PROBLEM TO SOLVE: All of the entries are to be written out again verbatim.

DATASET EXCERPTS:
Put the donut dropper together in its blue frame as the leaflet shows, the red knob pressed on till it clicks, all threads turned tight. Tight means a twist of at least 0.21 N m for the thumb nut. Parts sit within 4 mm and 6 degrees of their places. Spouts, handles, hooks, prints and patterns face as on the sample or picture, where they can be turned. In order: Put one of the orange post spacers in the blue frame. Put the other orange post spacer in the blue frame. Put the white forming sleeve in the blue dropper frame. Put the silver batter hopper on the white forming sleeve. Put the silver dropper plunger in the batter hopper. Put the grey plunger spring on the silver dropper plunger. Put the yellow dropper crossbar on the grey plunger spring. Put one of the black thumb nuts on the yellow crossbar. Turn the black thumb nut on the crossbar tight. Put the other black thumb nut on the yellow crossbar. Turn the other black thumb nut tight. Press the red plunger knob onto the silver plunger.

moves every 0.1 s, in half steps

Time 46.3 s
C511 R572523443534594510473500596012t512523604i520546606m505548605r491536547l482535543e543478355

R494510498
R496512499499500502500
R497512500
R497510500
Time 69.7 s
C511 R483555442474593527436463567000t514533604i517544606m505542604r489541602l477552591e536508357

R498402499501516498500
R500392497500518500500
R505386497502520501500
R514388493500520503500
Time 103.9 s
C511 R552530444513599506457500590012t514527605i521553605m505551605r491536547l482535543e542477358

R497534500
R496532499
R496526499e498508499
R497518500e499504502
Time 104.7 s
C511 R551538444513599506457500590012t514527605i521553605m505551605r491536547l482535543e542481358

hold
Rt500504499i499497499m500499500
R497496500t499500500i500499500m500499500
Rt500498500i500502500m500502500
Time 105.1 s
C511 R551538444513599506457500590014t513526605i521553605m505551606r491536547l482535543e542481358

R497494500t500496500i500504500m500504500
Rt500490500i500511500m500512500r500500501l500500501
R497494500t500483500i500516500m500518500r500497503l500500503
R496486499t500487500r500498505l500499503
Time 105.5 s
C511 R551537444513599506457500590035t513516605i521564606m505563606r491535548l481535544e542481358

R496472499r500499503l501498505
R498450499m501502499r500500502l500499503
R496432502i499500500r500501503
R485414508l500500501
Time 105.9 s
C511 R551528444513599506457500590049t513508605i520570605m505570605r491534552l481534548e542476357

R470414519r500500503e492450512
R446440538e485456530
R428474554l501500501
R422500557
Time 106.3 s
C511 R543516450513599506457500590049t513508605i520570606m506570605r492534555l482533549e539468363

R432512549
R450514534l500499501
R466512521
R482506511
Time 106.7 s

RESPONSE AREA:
Put the donut dropper together in its blue frame as the leaflet shows, the red knob pressed on till it clicks, all threads turned tight. Tight means a twist of at least 0.21 N m for the thumb nut. Parts sit within 4 mm and 6 degrees of their places. Spouts, handles, hooks, prints and patterns face as on the sample or picture, where they can be turned. In order: Put one of the orange post spacers in the blue frame. Put the other orange post spacer in the blue frame. Put the white forming sleeve in the blue dropper frame. Put the silver batter hopper on the white forming sleeve. Put the silver dropper plunger in the batter hopper. Put the grey plunger spring on the silver dropper plunger. Put the yellow dropper crossbar on the grey plunger spring. Put one of the black thumb nuts on the yellow crossbar. Turn the black thumb nut on the crossbar tight. Put the other black thumb nut on the yellow crossbar. Turn the other black thumb nut tight. Press the red plunger knob onto the silver plunger.

moves every 0.1 s, in half steps

Time 46.3 s
C511 R572523443534594510473500596012t512523604i520546606m505548605r491536547l482535543e543478355

R494510498
R496512499499500502500
R497512500
R497510500
Time 69.7 s
C511 R483555442474593527436463567000t514533604i517544606m505542604r489541602l477552591e536508357

R498402499501516498500
R500392497500518500500
R505386497502520501500
R514388493500520503500
Time 103.9 s
C511 R552530444513599506457500590012t514527605i521553605m505551605r491536547l482535543e542477358

R497534500
R496532499
R496526499e498508499
R497518500e499504502
Time 104.7 s
C511 R551538444513599506457500590012t514527605i521553605m505551605r491536547l482535543e542481358

hold
Rt500504499i499497499m500499500
R497496500t499500500i500499500m500499500
Rt500498500i500502500m500502500
Time 105.1 s
C511 R551538444513599506457500590014t513526605i521553605m505551606r491536547l482535543e542481358

R497494500t500496500i500504500m500504500
Rt500490500i500511500m500512500r500500501l500500501
R497494500t500483500i500516500m500518500r500497503l500500503
R496486499t500487500r500498505l500499503
Time 105.5 s
C511 R551537444513599506457500590035t513516605i521564606m505563606r491535548l481535544e542481358

R496472499r500499503l501498505
R498450499m501502499r500500502l500499503
R496432502i499500500r500501503
R485414508l500500501
Time 105.9 s
C511 R551528444513599506457500590049t513508605i520570605m505570605r491534552l481534548e542476357

R470414519r500500503e492450512
R446440538e485456530
R428474554l501500501
R422500557
Time 106.3 s
C511 R543516450513599506457500590049t513508605i520570606m506570605r492534555l482533549e539468363

R432512549
R450514534l500499501
R466512521
R482506511
Time 106.7 s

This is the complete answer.